2 Messages from John Cleese plus a link for anyone who wants to get the messages From John sent to their own e-mail account.

Here's the link:


The first one was sent: October 27, 2010

Dear, dear, dear, dear, dear friends, and also less costly friends: greetings.

We, the Minions of Jack Cheese, on this, the occasion of the Great One's birthday, have stepped in without hesitation, but nonetheless with some trepidation, to write this email to you, his adoring and adorable fans.
As Minions, our normal role is straightforward. We lurk beneath the mighty Cheese's desk, avoiding the huge feet, the good knee and the plastic one, waiting patiently to collect his words as they are discarded (thankfully, this is a frequent occurrence) and tumble to the floor, in order to recompile them later into some kind of useful end result.

We organise the Cheese's cuttings carefully, cross-referencing them both alphabetically and thematically. That way, when the old fellow goes walkabout, the output keeps coming. It doesn't matter to us whether the words we expertly recycle come from his next screenplay, his re-drafting of the entire global socio-political system along ecologically sustainable lines, or his extensive wine shopping list. As long as it has words on it, we'll use it. Nothing is wasted.
it was a close call
Sensitive to the value of the ancient Cheese's verbal and conceptual meanderings, we keep the entire archive safe, guarded extremely carefully at a lawyer-proof location deep in "the woods" wrapped in several layers of felt, in a hand-crafted cedarwood box, tied up with a taffeta ribbon. It's a neat system, and we're proud of it.
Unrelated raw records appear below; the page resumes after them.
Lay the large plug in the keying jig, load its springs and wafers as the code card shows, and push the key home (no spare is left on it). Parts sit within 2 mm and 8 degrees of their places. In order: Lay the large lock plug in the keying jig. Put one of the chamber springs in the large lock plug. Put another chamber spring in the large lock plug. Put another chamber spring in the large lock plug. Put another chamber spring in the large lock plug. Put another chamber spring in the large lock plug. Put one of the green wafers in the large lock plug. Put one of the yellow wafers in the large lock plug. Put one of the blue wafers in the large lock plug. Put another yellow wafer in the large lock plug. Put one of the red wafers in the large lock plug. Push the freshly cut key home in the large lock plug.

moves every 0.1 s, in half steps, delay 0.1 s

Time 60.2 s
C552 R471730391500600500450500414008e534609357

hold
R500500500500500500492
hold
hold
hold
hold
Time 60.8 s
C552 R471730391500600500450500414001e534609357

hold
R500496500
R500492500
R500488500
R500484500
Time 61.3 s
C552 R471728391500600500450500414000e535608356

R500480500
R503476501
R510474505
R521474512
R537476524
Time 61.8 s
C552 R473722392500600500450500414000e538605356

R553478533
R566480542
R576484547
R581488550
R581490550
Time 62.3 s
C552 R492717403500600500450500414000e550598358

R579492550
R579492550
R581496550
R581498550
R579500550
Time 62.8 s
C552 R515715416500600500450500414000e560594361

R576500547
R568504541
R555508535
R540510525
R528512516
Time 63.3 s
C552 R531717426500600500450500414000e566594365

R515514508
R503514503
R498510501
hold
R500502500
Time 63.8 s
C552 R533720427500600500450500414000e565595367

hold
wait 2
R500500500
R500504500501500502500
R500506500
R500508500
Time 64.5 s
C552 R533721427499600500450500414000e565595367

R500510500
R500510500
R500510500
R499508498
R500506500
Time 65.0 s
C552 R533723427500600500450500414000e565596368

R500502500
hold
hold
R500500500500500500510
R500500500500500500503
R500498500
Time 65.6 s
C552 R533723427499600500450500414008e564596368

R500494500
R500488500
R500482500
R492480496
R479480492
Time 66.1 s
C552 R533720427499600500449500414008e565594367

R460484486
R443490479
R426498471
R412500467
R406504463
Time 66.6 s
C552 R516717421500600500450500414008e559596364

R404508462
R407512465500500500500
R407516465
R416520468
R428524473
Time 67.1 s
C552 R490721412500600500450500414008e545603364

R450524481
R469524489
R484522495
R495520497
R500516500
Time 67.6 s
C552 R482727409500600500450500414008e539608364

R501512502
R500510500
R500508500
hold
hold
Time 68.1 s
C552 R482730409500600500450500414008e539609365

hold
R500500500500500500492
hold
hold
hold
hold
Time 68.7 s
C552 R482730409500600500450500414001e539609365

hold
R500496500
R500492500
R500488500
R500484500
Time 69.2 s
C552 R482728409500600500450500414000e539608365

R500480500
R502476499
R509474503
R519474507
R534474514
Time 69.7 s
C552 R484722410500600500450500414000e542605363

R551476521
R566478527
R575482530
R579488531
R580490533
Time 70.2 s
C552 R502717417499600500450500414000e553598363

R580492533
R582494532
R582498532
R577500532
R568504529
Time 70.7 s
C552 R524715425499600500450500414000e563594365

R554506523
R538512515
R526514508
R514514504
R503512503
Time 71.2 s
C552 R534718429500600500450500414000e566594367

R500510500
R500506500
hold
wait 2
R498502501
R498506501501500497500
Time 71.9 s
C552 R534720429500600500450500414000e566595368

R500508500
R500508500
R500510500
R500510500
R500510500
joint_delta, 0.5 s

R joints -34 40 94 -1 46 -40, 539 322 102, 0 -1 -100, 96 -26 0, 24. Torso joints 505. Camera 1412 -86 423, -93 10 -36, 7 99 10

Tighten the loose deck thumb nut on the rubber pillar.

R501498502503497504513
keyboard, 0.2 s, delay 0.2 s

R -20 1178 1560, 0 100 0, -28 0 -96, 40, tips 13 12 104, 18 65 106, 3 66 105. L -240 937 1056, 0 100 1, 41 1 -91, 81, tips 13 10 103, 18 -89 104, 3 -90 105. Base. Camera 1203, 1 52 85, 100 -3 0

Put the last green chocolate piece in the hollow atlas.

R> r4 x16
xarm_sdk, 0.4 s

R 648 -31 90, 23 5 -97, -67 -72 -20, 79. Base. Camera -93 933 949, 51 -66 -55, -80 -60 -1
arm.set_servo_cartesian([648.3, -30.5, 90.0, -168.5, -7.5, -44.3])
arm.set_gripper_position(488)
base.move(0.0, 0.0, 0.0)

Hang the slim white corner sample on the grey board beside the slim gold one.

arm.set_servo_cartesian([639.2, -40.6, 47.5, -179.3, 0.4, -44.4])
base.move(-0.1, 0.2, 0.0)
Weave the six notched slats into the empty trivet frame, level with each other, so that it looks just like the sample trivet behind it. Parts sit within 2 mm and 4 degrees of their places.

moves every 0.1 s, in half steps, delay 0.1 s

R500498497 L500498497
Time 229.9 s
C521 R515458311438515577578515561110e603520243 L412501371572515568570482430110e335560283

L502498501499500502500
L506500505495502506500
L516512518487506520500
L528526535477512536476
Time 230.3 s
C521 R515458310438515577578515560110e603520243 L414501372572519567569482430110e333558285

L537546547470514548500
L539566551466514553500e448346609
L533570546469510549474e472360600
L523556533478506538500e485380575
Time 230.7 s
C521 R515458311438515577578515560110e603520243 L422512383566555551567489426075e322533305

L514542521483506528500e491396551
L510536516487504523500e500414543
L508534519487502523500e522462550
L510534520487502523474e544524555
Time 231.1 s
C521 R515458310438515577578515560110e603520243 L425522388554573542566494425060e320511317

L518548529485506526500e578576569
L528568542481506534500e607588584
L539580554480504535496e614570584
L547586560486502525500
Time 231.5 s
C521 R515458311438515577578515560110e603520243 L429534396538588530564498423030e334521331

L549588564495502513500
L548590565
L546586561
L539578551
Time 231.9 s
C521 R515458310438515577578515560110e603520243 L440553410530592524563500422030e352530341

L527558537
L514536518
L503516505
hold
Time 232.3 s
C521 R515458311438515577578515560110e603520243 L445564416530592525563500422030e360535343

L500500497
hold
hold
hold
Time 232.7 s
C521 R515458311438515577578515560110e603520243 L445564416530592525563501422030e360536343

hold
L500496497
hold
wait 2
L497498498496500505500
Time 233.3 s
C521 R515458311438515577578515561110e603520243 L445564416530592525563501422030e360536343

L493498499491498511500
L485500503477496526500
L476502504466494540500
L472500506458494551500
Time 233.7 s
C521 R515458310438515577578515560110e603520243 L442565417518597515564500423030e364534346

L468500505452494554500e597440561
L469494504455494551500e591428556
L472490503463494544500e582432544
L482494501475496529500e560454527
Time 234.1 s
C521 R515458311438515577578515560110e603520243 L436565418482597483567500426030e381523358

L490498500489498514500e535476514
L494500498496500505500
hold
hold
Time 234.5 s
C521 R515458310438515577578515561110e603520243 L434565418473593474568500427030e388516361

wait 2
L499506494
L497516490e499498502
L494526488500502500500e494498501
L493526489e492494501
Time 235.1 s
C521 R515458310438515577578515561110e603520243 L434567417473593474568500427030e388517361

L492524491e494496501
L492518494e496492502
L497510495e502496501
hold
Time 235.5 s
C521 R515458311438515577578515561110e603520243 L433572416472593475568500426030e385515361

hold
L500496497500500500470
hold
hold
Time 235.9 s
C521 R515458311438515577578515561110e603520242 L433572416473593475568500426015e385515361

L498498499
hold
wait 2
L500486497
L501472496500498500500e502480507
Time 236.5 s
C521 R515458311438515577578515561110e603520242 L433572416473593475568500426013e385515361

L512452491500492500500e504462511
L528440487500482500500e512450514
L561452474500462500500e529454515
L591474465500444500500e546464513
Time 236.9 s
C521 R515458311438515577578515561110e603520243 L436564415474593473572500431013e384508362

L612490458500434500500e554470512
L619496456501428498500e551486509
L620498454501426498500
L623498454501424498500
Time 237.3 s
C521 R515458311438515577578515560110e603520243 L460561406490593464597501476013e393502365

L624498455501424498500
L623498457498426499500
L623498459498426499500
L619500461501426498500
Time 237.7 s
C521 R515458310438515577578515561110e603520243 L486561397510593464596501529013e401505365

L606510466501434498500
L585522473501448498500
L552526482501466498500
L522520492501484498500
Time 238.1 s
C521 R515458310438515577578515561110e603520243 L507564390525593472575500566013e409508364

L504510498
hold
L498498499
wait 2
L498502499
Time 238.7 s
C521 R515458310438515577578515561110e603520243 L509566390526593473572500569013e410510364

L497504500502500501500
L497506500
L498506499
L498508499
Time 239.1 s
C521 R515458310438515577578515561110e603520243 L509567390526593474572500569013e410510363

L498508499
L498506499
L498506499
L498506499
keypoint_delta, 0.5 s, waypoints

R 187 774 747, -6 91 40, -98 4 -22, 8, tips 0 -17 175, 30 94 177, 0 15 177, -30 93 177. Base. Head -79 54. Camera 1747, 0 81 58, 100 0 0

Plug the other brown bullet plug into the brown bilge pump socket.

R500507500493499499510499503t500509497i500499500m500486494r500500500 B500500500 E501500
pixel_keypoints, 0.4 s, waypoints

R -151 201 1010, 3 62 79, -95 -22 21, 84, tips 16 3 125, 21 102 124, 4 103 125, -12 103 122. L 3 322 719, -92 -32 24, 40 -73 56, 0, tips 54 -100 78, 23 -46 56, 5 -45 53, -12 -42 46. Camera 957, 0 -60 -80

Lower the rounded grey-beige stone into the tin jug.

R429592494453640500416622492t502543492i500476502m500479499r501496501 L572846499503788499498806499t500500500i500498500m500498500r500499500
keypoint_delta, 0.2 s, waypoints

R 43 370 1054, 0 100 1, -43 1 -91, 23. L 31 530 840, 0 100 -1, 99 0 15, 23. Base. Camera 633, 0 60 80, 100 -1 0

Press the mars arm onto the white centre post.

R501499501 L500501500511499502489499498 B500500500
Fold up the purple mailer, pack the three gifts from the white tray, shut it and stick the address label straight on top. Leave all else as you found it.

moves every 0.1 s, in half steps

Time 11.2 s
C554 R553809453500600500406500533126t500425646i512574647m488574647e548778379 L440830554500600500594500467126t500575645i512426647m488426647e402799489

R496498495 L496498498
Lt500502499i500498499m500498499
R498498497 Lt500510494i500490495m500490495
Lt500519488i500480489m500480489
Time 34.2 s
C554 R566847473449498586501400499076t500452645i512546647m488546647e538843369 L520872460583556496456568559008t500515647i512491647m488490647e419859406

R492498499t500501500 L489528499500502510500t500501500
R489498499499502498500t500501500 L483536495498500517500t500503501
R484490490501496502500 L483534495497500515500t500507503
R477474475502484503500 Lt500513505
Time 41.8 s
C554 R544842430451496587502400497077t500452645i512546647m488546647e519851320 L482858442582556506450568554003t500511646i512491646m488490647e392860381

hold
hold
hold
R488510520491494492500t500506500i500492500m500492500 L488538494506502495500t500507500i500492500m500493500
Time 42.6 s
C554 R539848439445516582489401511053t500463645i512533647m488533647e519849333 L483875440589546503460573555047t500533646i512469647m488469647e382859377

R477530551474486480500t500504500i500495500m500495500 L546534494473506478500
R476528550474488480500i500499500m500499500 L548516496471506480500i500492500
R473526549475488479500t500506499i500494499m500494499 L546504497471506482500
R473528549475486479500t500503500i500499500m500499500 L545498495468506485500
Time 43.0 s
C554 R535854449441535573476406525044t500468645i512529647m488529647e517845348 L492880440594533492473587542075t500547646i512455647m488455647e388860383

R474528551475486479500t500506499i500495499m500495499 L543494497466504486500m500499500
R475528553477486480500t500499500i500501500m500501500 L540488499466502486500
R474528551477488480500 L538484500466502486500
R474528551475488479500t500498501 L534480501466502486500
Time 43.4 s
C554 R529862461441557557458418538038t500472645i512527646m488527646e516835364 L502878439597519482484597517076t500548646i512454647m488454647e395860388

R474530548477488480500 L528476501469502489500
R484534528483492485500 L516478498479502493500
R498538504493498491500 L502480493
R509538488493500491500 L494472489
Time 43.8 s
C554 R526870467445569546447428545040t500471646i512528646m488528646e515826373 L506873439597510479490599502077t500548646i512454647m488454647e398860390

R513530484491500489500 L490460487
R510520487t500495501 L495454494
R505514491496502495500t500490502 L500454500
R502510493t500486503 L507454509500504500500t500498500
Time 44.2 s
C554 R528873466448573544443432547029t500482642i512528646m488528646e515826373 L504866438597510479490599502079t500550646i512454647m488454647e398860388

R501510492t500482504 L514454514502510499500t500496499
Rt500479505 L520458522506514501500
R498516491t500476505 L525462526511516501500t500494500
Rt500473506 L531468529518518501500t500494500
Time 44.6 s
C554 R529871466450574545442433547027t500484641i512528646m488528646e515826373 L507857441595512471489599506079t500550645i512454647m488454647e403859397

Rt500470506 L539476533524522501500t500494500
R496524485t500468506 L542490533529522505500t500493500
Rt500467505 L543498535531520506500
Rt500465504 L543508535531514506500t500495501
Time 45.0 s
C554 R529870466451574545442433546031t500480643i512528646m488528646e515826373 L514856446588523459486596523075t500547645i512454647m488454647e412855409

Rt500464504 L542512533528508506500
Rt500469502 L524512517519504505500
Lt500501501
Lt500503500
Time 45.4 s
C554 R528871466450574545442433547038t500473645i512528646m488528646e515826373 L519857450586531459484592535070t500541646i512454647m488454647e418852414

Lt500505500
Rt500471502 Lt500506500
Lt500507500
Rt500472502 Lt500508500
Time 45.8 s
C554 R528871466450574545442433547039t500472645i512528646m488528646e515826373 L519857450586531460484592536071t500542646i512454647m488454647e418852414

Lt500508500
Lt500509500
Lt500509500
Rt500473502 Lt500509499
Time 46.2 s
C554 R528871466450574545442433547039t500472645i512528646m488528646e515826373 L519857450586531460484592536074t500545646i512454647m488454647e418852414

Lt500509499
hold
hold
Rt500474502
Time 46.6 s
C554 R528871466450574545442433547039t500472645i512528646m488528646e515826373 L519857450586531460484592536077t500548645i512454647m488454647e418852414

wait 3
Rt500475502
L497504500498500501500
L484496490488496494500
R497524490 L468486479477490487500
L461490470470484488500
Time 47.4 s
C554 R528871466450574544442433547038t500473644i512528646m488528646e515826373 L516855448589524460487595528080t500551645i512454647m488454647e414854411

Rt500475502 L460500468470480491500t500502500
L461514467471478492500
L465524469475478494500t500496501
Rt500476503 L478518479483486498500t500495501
However, some months back, we noticed a problem.

As we Minions carried out our usual lowly tasks, collecting and filing discarded words, we could see that things were not quite right. Certain loaded phrases were appearing which did not ring true, and so, being small and scarcely noticeable, we were able to run discreet system checks.
Jack's body parts were being replaced as he was losing them - mostly teeth and hair. This in itself was nothing new, but we became concerned about the quality of the replacement parts and so it proved, quite rightly so.

We were truly shocked by our findings. It turned out that JC's first replacement tooth

was in fact an advanced remote control device with microscopic wires leading directly into his brain. The second tooth was a hardware tune up in order to more fully exercise power over his thinking!
That awful episode in Canada came about after a romantic dinner when it was found that if you held John in a particular grip, he would lose signal and begin to power down in a most distressing way. It took two days to reboot him.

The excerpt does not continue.